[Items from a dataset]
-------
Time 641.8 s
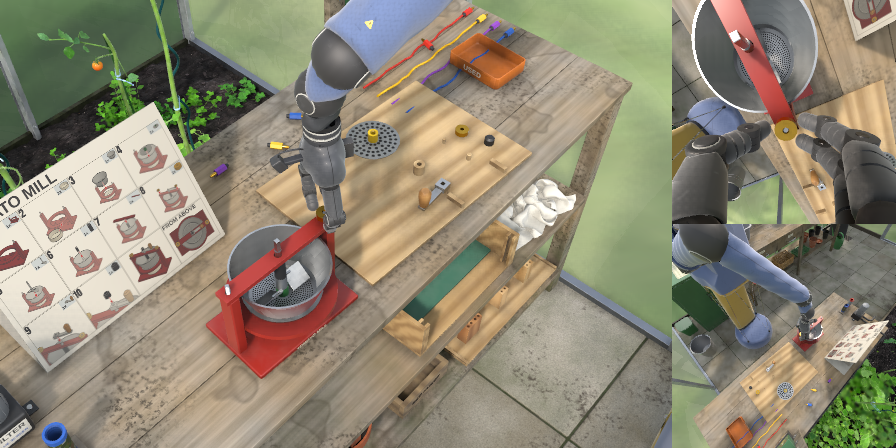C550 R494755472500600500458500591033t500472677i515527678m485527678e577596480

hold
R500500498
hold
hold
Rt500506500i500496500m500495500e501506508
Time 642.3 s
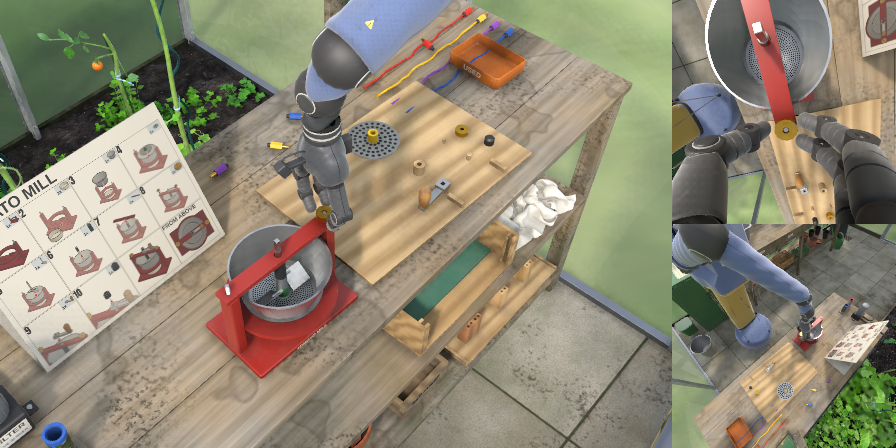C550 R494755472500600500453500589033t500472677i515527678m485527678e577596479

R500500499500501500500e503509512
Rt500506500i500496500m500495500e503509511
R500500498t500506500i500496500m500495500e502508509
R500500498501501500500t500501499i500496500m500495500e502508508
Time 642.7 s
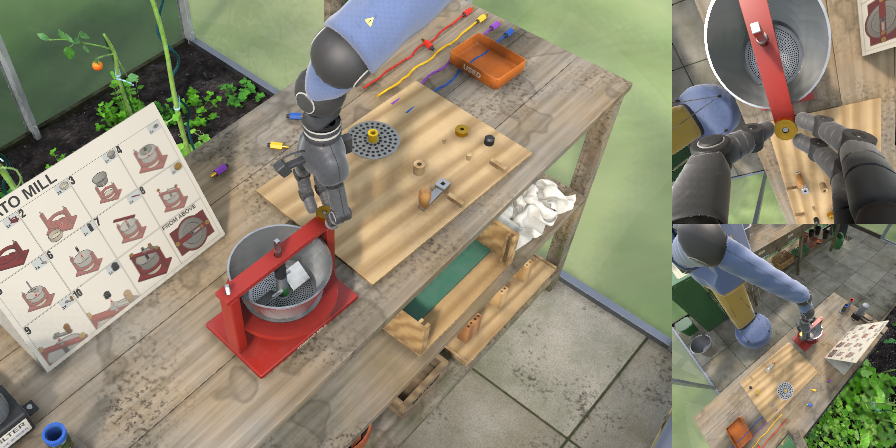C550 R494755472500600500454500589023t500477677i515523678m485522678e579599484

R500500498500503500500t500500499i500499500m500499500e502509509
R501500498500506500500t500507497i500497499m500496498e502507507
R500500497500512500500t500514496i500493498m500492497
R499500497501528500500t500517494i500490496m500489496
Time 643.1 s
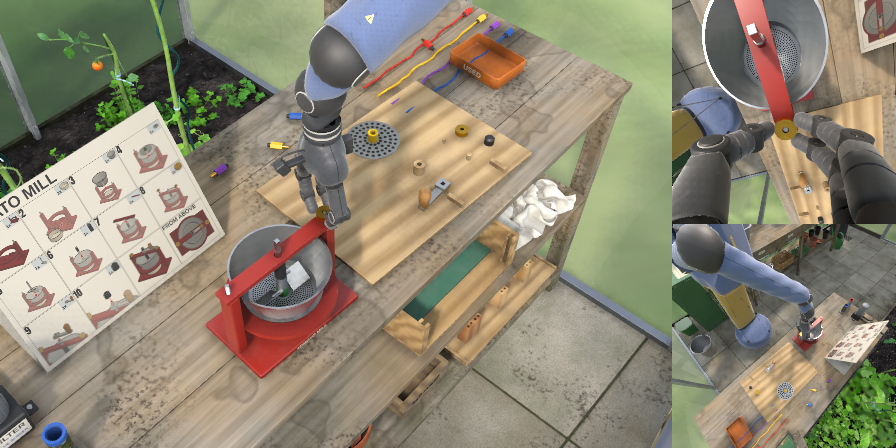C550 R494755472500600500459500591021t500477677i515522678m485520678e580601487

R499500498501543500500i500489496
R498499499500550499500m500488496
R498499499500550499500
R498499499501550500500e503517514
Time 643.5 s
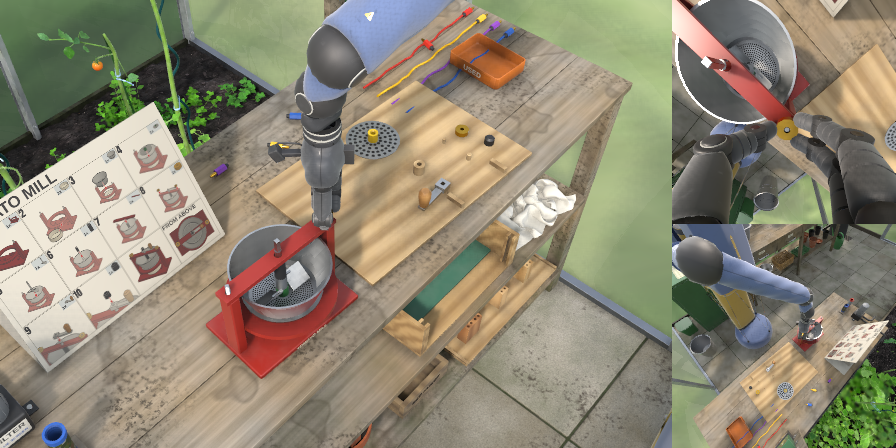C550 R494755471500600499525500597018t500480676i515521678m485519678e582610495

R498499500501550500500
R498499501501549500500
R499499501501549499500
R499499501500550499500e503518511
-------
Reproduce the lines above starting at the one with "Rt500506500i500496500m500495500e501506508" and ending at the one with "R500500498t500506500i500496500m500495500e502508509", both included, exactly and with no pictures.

Rt500506500i500496500m500495500e501506508
Time 642.3 s
C550 R494755472500600500453500589033t500472677i515527678m485527678e577596479

R500500499500501500500e503509512
Rt500506500i500496500m500495500e503509511
R500500498t500506500i500496500m500495500e502508509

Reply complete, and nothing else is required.